Wednesday 19 February 2014

Gold glisters

That rally has done well. The S&P 500 is almost all the way back to its all time high. My pull out on the 24th January was reasonably timely. I lost money on the way down but it could have been worse. My return on the 12th February was a bit late and I would have been better off staying in for the ride.



Three shares would have carried me through: CCM VIPS and DHRM. All three weathered the storm brilliantly. But how was I to know? You can't play this game using hindsight. You can ONLY make your decisions based on what's in front of you at the time. What I saw was a risk that all my recent profits could vanish and I played the 'better safe than sorry' card. It turned out to be the wrong one but it could have been otherwise. It's like paying your insurance premium, all that money down the drain year after year but one day the floods, or the big freeze may come.
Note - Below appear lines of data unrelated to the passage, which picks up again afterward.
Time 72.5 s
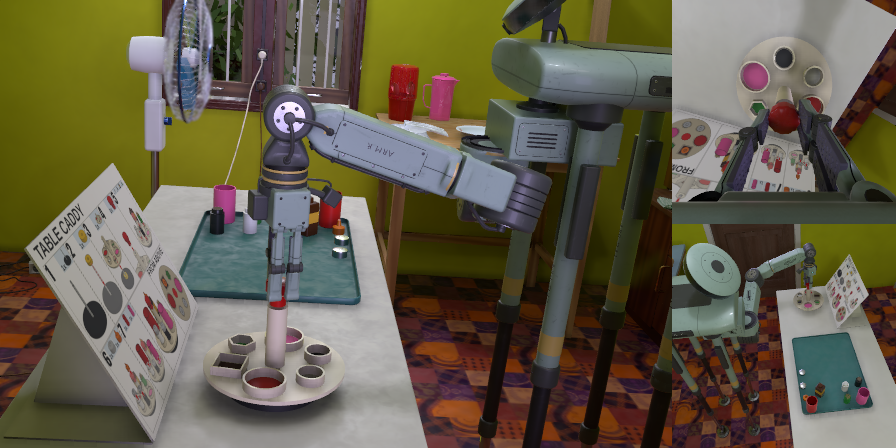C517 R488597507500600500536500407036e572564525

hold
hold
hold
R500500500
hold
Now I'm climbing back on board the train to riches (Ha-ha. If only. I am still shovelling manure, but I continue to make progress and my losses are diminishing). Now the balance of my portfolio is much changed. Working my way through selection criteria to find the ones which currently generate the best profits (Uniserches in Vector Vest terminology) brought that change in emphasis about. I find the best performing selectors are throwing up mining, and especially gold shares and that is where my new buys are concentrated.
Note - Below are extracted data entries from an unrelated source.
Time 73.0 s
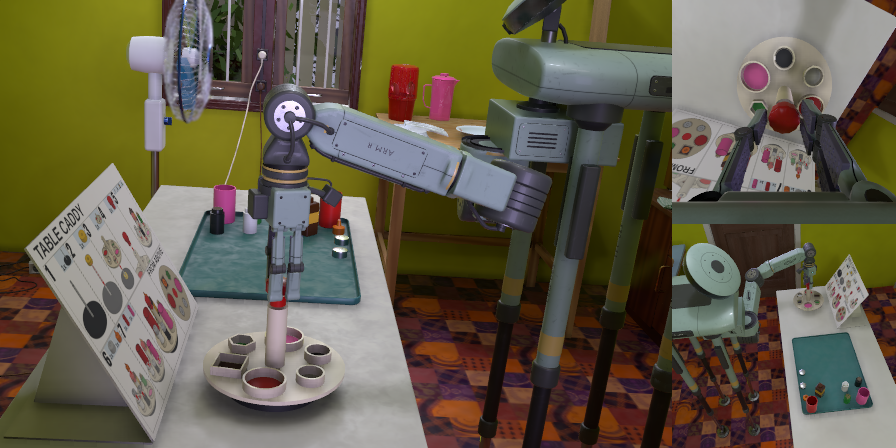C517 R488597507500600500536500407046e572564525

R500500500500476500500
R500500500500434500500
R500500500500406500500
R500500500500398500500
Mining shares are doing very well for me. They are up 9.1%  in three trading days. In contrast I bought some China shares at the same time which have risen by 1.6% (that includes losses on SMI which came in with bad results, tanked, and which I have ditched). The mixed bag of shares in other sectors has also treated me kindly even though I had to throw out TBI which dropped 15%. The star of this group was SYMX which made 70% in two days!!! That was a profit which I took straight away.

China's economic miracle 


Last night I watched a TV program about economic growth in China. The thrust of the analysis was that China had survived the 2008 world financial crisis by spending massively on infrastructure. And the costs are funded by unsustainable bank borrowing. (Sounds like Keynes to me)  The program predicted it would all end in tears. But the presenter, Robert Peston, did not make clear whether China's massive build up in debt was any worse than that generated by unprecedented money printing which has held Western economies together since the financial crash.  Nor did it comment on the fact that infrastructure is forever while money printing generates no future gains. Just think of how we still enjoy the fruits of Victorian infrastructure spending.
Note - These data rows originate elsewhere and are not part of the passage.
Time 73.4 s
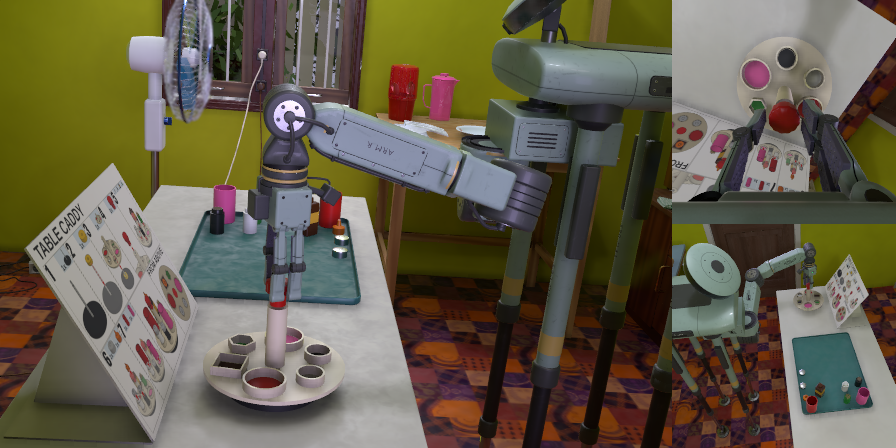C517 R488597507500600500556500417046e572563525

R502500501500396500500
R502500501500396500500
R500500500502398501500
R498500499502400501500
I keep an open mind on the subject and watch sentiment by observing where money is moving. The revival in the gold price suggests that the flirtation with politically created currencies may be over. The lustre has come off Chinese shares so I am moving my cash elsewhere too, but I expect I will be back.

Currency woes


One final point to mention. The Pound Sterling continues to strengthen against the US $ so my profits on the US market are being made against a prevailing wind. And still those US profits come (6.1% in three days), while my UK portfolio struggles (<1%).